RADAR JOGJA - Jogja Police Watch (JPW) mendorong mahasiswa korban dugaan kekerasan oleh oknum dosen pada perguruan tinggi negeri di Yogyakarta untuk melaporkan hal tersebut ke pihak kepolisian.
Meskipun, kasus penganiayaan bukan merupakan delik aduan.
Kadiv Humas JPW Baharuddin Kamba mengatakan, dengan adanya laporan dari korban ke pihak kepolisian menjadi dasar bagi polisi untuk menindaklanjuti aduan tersebut.

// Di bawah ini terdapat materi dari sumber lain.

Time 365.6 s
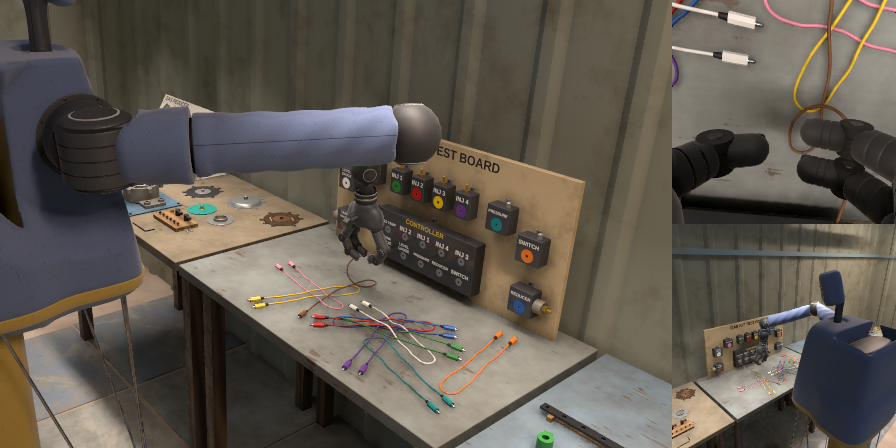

"JPW menyesalkan aksi-aksi kekerasan terus kembali terjadi dilingkungan kampus, yang seharusnya tidak ada kekerasan dalam bentuk apapun," sesalnya, Rabu (7/8/2024).
JPW berharap, pemerintah harus memberikan catatan dan teguran keras kepada pimpinan kampus terutama kepada kampus-kampus yang masih ada aksi kekerasan.
"Di manapun, apalagi di dunia pendidikan, di kampus, aksi kekerasan tidak bisa dibenarkan. Kita menolak segala bentuk aksi kekerasan," ujarnya.
JPW menekankan pentingnya proses hukum dalam kasus ini agar memberikan efek jera bagi pelaku kekerasan.
"JPW akan terus kawal kasus sampai tuntas," tambahnya.